With His departure God was no longer visibly present on earth, but by reason of His sinless life, atoning death and triumphant resurrection a new relationship has been established between God and man. For the believer in the Son, Jehovah Elohim of the Old Testament has become ‘the God and Father of our Lord Jesus Christ’, Eph. 1. 17; 3. 16. The Father loves His people, John 14. 21, dwells within them, 14. 23, empowers them with the Holy Spirit, Gal. 4. 6, ‘keeps them’, John 17. 11.

Believers, in turn, are called by the Name of the Father, Eph. 3. 15, know the Father, 1 John 2. 13, have fellowship with the Father 1. 3, are ‘sanctified’ by the Father, John 17. 17.

It is a high privilege indeed to know God as ‘Father’, to live day by day in the awareness of His love and care. But it is a privilege that carries responsibility for the holy God of the Old Testament is the holy God of the New Testament, 1 Pet. 1, 16. He is still the ‘high and lofty One that inhabiteth eternity, whose name is holy’, Isa. 57. 15, who dwells in light that cannot be approached unto, 1 Tim. 6. 16. Believers living under His grace cannot afford to treat His Person and Name lightly. In personal behaviour and conversation there is no place for levity or lightness, for idle talk or foolish jesting. We need to live responsibly and to remember that we are sons of the Father.

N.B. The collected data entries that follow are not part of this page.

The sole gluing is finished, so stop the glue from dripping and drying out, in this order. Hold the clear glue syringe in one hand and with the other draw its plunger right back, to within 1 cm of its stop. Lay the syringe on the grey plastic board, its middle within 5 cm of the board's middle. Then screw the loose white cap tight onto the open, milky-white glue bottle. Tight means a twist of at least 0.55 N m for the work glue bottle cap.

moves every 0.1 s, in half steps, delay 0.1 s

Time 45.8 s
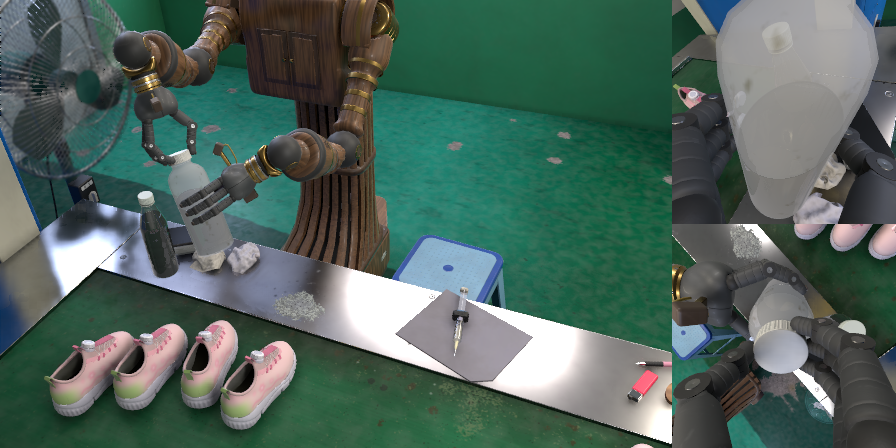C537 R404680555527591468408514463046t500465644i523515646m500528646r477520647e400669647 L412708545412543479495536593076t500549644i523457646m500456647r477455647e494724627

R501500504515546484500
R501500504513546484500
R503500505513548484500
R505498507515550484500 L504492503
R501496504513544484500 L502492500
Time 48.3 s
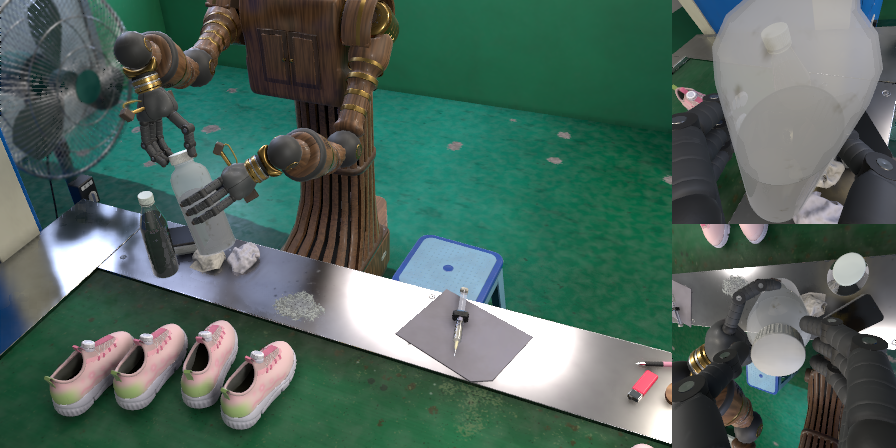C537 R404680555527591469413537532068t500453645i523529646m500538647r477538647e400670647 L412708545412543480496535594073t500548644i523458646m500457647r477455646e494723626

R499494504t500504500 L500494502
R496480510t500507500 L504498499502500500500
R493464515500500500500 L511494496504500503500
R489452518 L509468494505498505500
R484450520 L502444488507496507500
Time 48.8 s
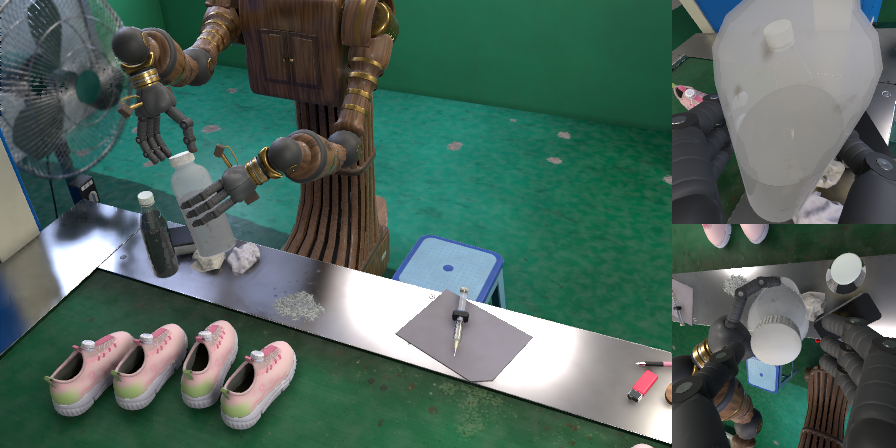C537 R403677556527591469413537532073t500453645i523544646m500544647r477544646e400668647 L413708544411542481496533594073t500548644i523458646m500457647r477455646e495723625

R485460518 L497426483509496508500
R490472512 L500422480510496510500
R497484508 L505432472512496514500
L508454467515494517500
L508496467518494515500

In gatherings for worship, praise and prayer there is no place for irrever-ence or familiarity in the presence of God. Jehovah Elohim, the God and Father of our Lord and Saviour, demands the highest honour and respect in manner of address, choice of hymns, personal appearance, and godly behaviour. ‘To this man will I look’, saith the Lord, ‘even to him that is poor and of a contrite spirit, and trembleth at my word’, Isa. 66. 2. ‘Put off thy shoes from off thy feet, for the place whereon thou standest is holy ground’, Exod. 3. 5.